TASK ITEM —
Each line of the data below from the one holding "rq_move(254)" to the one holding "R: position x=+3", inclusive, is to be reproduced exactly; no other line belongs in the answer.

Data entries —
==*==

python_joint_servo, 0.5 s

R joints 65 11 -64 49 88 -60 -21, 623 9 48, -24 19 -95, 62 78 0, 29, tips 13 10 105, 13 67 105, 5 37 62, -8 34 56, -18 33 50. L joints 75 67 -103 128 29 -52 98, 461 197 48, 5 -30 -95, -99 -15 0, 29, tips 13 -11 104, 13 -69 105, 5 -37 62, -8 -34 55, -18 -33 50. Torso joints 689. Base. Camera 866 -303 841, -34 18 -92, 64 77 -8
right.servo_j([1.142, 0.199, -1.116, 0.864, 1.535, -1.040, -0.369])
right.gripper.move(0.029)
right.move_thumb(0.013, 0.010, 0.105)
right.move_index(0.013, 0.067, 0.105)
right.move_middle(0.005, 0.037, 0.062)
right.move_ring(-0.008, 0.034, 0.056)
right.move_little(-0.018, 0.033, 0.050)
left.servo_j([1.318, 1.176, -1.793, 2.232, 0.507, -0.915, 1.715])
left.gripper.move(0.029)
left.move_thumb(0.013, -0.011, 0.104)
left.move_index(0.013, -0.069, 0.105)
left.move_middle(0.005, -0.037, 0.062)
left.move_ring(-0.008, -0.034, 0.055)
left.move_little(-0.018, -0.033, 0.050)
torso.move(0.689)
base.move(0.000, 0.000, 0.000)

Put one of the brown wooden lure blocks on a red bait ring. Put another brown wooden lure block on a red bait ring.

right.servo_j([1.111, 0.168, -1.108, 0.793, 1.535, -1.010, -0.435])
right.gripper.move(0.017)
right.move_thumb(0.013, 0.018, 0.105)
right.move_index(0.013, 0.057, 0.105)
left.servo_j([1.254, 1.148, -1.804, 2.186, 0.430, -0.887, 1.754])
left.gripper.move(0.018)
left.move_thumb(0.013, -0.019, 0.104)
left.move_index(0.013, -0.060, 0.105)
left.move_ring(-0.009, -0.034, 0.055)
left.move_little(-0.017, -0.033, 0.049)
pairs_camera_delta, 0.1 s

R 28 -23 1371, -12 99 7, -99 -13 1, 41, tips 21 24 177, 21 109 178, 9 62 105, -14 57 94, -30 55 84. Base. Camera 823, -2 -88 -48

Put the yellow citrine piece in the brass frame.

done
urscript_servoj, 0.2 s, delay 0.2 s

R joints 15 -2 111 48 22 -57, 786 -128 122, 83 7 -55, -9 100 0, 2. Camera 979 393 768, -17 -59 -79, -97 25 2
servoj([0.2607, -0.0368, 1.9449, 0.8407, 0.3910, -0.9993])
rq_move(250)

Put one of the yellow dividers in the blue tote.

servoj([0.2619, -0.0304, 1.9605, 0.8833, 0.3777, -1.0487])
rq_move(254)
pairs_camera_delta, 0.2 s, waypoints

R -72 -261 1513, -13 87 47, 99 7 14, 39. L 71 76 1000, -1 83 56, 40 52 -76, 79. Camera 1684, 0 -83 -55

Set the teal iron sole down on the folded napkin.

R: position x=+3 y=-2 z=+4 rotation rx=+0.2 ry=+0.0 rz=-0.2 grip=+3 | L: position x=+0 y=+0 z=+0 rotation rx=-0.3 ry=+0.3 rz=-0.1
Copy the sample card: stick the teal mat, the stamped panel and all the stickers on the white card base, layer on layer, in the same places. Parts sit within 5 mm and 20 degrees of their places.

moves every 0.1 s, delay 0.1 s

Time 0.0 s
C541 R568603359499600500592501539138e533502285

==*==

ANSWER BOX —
rq_move(254)
pairs_camera_delta, 0.2 s, waypoints

R -72 -261 1513, -13 87 47, 99 7 14, 39. L 71 76 1000, -1 83 56, 40 52 -76, 79. Camera 1684, 0 -83 -55

Set the teal iron sole down on the folded napkin.

R: position x=+3 y=-2 z=+4 rotation rx=+0.2 ry=+0.0 rz=-0.2 grip=+3 | L: position x=+0 y=+0 z=+0 rotation rx=-0.3 ry=+0.3 rz=-0.1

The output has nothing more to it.